みなと銀が8月に取引中小企業1859社に実施したアンケート(有効回答率72・7%)によると、BCPについて「必要性は感じているが策定できていない」が36・7%、「策定する予定はない」が33・0%で、計69・7%が未策定だった。規模別では、従業員10人以下の企業で79・1%、100人以下で72・1%が策定していなかった。
未策定の理由は「取り組む時間・人員の不足」が36・0%、「知識・情報の不足」が31・4%、「必要性を感じない」も31・1%あった。従業員10人以下では「必要性を感じない」が4割を超えた。みなと銀の2014年調査と比べると、未策定の割合は8・2ポイント改善。策定済みも8・2%(14年)から15・5%(19年)に伸びたが動きは鈍い。
19年版の中小企業白書によると、策定済みの中小は全国で17%。従業員の少ない企業では、災害時に被害把握がしやすいため「BCPを作るまでもないとの声もある」(みなと銀)が、昨年の台風21号でも物流網の寸断や浸水が操業に響いた県内企業があったといい、被害想定や備えの有無が事業継続などを左右する。
国は今年7月施行の中小企業強靱(きょうじん)化法でBCPとは別に、事前の防災・減災に取り組む中小への税制優遇措置などを盛り込んだ「事業継続力強化計画認定制度」を創設。備えの充実を促している。(横田良平)
【事業継続計画(BCP)】自然災害や大規模火災、テロなどの際に、企業や自治体が被害を最小限にとどめ、重要事業の継続や早期復旧を図るために策定する計画。ビジネス・コンティニュイティー・プランの略。バックアップシステムの整備や生産代替施設、人員確保策などをまとめる。国の2017年度調査では策定率は大企業で64%、中堅企業で31・8%。国は20年度までに大企業でほぼ100%、中堅企業で50%に広げる目標を掲げる。(2019.12.16(月) 8:30配信 神戸新聞NEXT)
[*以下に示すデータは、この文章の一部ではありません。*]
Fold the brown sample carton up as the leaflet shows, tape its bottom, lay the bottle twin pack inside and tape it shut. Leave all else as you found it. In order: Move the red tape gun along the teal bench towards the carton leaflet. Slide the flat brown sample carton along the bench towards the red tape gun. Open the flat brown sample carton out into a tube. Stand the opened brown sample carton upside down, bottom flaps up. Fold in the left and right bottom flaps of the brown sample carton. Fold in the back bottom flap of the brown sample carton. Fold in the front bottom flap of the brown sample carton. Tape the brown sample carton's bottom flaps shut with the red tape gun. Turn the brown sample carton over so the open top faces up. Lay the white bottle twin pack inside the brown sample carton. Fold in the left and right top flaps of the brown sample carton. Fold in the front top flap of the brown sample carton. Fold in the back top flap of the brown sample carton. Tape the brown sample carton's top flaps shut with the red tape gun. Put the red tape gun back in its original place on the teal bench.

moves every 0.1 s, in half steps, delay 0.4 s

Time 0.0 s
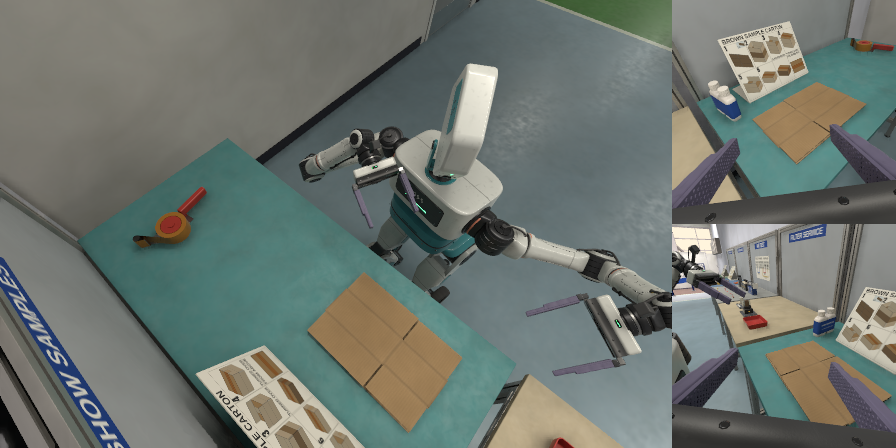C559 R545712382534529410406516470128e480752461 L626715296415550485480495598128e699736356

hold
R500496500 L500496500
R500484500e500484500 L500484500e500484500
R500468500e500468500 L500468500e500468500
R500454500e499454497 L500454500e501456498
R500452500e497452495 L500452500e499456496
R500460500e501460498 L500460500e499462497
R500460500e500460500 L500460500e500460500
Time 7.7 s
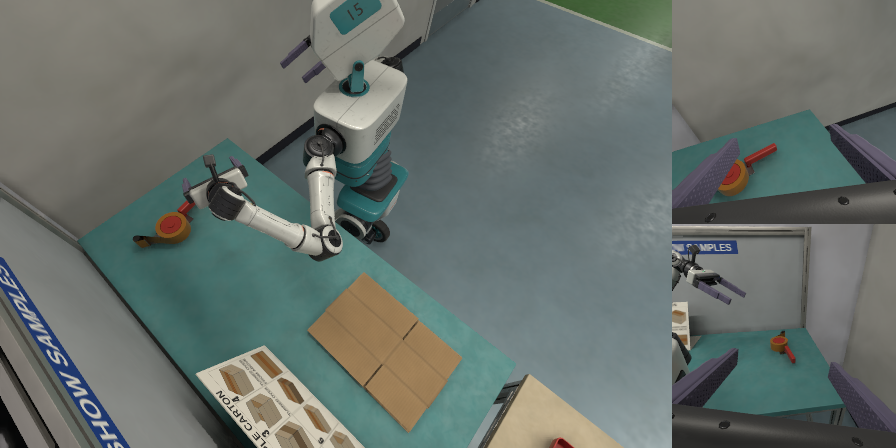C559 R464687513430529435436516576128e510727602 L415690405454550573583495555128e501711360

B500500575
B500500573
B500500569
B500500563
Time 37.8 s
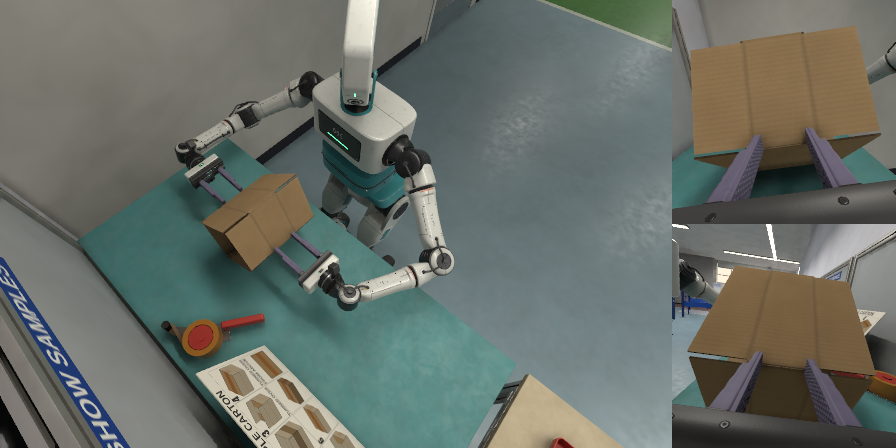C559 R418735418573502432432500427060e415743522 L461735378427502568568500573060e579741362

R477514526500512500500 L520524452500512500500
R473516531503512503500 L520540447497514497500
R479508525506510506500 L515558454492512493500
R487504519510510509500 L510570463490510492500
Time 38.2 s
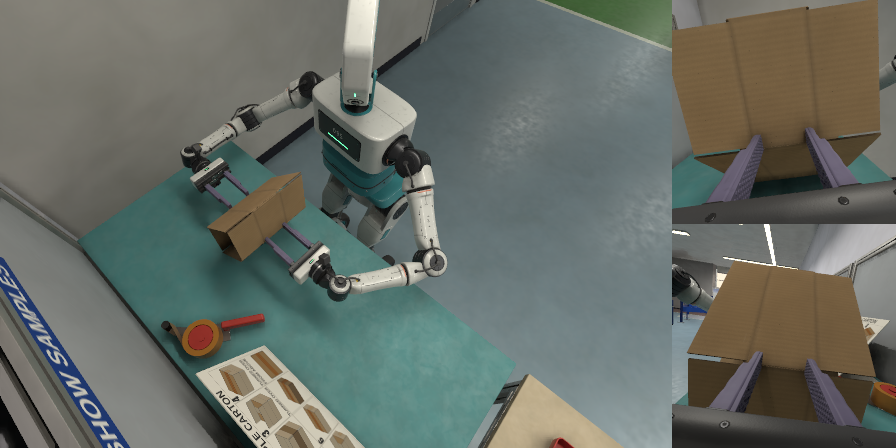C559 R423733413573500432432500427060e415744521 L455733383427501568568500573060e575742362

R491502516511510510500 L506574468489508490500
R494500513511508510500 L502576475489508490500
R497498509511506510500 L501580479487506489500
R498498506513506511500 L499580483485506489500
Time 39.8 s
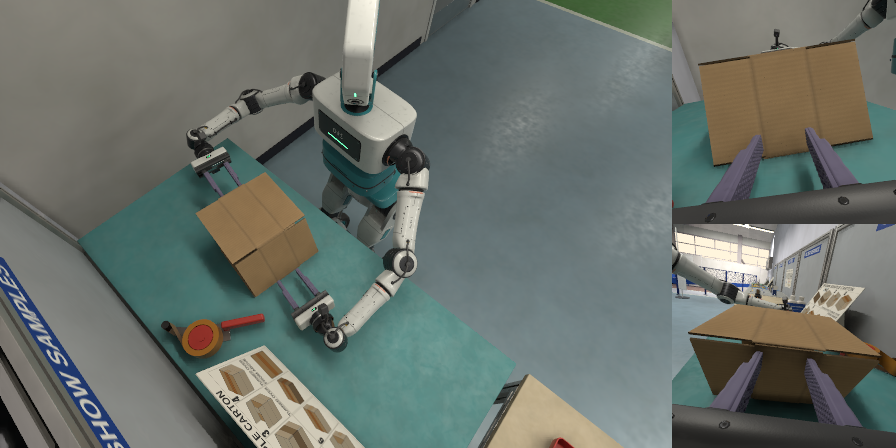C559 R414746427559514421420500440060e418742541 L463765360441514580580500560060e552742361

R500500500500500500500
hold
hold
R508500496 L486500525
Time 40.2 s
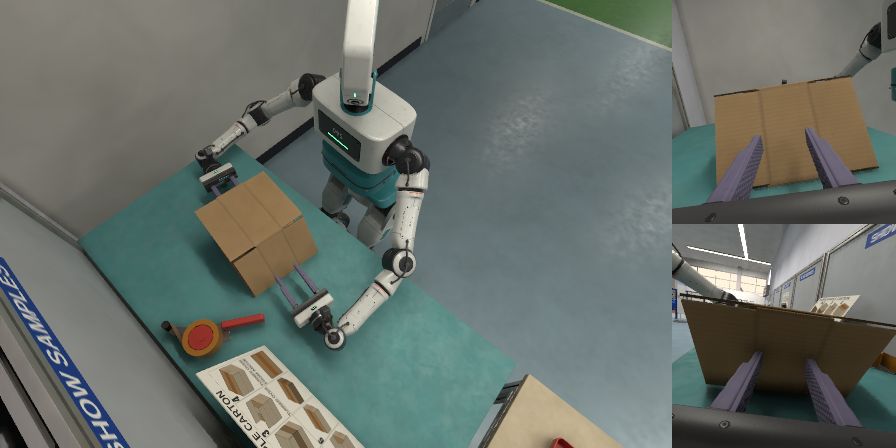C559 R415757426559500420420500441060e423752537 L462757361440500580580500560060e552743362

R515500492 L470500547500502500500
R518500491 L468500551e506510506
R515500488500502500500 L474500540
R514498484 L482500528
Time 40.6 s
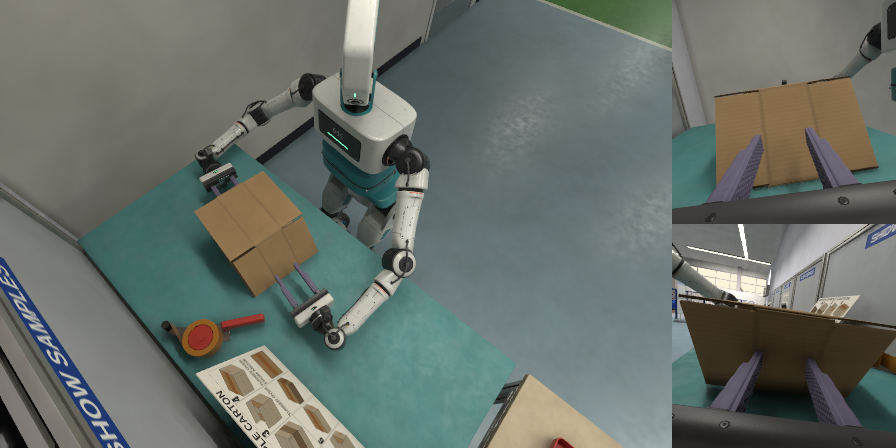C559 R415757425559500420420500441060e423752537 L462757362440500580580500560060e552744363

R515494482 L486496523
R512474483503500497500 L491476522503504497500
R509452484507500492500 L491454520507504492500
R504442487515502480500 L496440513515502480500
2004年にイギリスは民間緊急事態法2004を制定しました。その内容はテロや災害、システム障害などの危機的状況下に置かれた場合でも、重要な業務が継続できる方策を用意し、生き延びられるようにしておくための戦略を記述した計画書のことです。日本ではBCPを災害のみと理解している人が多いようですが、本来の目的はあらゆるリスクを想定して策定されるものです。この記事では阪神淡路大震災の被災地である兵庫県内に本社を置く中小企業の7割がBCP策定に未着手という現状が発表されています。あれだけの甚大な被害があったにもかかわらずです。個々の企業にBCPを含めた防災対策を策定させることは難しいと言わざる負えません。特に中小零細企業は人手不足の問題があります。「防災シェアリング」を新しい防災対策の形として協会は提案しています。